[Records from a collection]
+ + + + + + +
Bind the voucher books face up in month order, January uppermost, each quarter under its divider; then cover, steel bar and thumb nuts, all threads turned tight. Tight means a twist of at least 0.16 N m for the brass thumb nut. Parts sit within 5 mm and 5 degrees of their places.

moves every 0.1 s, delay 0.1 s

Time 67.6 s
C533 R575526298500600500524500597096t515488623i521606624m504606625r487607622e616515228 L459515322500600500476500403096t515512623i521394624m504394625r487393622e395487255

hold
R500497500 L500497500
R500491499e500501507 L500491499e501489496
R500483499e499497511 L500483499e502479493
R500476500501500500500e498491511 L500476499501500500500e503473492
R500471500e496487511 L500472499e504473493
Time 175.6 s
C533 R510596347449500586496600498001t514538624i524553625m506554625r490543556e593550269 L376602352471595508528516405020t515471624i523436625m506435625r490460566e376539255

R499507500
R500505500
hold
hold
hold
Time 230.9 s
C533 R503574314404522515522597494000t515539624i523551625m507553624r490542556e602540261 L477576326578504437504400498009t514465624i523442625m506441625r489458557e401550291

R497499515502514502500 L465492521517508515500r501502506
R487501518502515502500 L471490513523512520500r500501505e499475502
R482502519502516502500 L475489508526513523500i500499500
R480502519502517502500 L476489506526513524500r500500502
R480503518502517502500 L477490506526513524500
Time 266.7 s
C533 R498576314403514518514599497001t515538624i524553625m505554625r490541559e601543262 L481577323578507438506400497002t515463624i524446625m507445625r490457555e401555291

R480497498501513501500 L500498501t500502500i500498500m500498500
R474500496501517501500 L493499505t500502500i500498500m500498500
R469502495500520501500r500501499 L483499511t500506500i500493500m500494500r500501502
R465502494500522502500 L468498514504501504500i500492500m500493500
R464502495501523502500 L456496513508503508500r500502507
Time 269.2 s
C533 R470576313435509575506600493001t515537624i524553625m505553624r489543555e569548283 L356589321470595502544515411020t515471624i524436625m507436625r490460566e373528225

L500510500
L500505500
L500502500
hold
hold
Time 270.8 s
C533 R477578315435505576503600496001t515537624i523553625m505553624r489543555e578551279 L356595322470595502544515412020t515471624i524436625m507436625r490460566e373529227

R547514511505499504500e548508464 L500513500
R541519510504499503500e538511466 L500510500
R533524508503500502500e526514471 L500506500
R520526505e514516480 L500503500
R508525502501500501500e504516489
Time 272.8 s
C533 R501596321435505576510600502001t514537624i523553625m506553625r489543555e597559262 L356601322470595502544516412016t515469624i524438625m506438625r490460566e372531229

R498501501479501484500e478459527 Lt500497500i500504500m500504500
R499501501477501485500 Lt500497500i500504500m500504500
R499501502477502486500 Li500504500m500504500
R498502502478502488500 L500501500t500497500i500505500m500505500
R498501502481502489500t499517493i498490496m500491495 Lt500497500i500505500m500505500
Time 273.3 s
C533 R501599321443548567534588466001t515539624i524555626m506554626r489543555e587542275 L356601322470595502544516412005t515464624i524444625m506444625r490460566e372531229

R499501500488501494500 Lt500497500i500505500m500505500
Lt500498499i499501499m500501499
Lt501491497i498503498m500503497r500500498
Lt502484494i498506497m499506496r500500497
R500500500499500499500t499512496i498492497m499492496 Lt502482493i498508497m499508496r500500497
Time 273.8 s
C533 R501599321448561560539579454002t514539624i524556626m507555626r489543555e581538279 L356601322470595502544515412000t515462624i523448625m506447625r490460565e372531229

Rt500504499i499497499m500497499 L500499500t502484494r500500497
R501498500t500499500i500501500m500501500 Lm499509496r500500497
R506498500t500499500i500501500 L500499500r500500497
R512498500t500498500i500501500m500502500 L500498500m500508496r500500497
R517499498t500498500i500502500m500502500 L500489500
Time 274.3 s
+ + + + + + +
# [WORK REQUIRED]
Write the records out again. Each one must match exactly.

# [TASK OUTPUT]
Bind the voucher books face up in month order, January uppermost, each quarter under its divider; then cover, steel bar and thumb nuts, all threads turned tight. Tight means a twist of at least 0.16 N m for the brass thumb nut. Parts sit within 5 mm and 5 degrees of their places.

moves every 0.1 s, delay 0.1 s

Time 67.6 s
C533 R575526298500600500524500597096t515488623i521606624m504606625r487607622e616515228 L459515322500600500476500403096t515512623i521394624m504394625r487393622e395487255

hold
R500497500 L500497500
R500491499e500501507 L500491499e501489496
R500483499e499497511 L500483499e502479493
R500476500501500500500e498491511 L500476499501500500500e503473492
R500471500e496487511 L500472499e504473493
Time 175.6 s
C533 R510596347449500586496600498001t514538624i524553625m506554625r490543556e593550269 L376602352471595508528516405020t515471624i523436625m506435625r490460566e376539255

R499507500
R500505500
hold
hold
hold
Time 230.9 s
C533 R503574314404522515522597494000t515539624i523551625m507553624r490542556e602540261 L477576326578504437504400498009t514465624i523442625m506441625r489458557e401550291

R497499515502514502500 L465492521517508515500r501502506
R487501518502515502500 L471490513523512520500r500501505e499475502
R482502519502516502500 L475489508526513523500i500499500
R480502519502517502500 L476489506526513524500r500500502
R480503518502517502500 L477490506526513524500
Time 266.7 s
C533 R498576314403514518514599497001t515538624i524553625m505554625r490541559e601543262 L481577323578507438506400497002t515463624i524446625m507445625r490457555e401555291

R480497498501513501500 L500498501t500502500i500498500m500498500
R474500496501517501500 L493499505t500502500i500498500m500498500
R469502495500520501500r500501499 L483499511t500506500i500493500m500494500r500501502
R465502494500522502500 L468498514504501504500i500492500m500493500
R464502495501523502500 L456496513508503508500r500502507
Time 269.2 s
C533 R470576313435509575506600493001t515537624i524553625m505553624r489543555e569548283 L356589321470595502544515411020t515471624i524436625m507436625r490460566e373528225

L500510500
L500505500
L500502500
hold
hold
Time 270.8 s
C533 R477578315435505576503600496001t515537624i523553625m505553624r489543555e578551279 L356595322470595502544515412020t515471624i524436625m507436625r490460566e373529227

R547514511505499504500e548508464 L500513500
R541519510504499503500e538511466 L500510500
R533524508503500502500e526514471 L500506500
R520526505e514516480 L500503500
R508525502501500501500e504516489
Time 272.8 s
C533 R501596321435505576510600502001t514537624i523553625m506553625r489543555e597559262 L356601322470595502544516412016t515469624i524438625m506438625r490460566e372531229

R498501501479501484500e478459527 Lt500497500i500504500m500504500
R499501501477501485500 Lt500497500i500504500m500504500
R499501502477502486500 Li500504500m500504500
R498502502478502488500 L500501500t500497500i500505500m500505500
R498501502481502489500t499517493i498490496m500491495 Lt500497500i500505500m500505500
Time 273.3 s
C533 R501599321443548567534588466001t515539624i524555626m506554626r489543555e587542275 L356601322470595502544516412005t515464624i524444625m506444625r490460566e372531229

R499501500488501494500 Lt500497500i500505500m500505500
Lt500498499i499501499m500501499
Lt501491497i498503498m500503497r500500498
Lt502484494i498506497m499506496r500500497
R500500500499500499500t499512496i498492497m499492496 Lt502482493i498508497m499508496r500500497
Time 273.8 s
C533 R501599321448561560539579454002t514539624i524556626m507555626r489543555e581538279 L356601322470595502544515412000t515462624i523448625m506447625r490460565e372531229

Rt500504499i499497499m500497499 L500499500t502484494r500500497
R501498500t500499500i500501500m500501500 Lm499509496r500500497
R506498500t500499500i500501500 L500499500r500500497
R512498500t500498500i500501500m500502500 L500498500m500508496r500500497
R517499498t500498500i500502500m500502500 L500489500
Time 274.3 s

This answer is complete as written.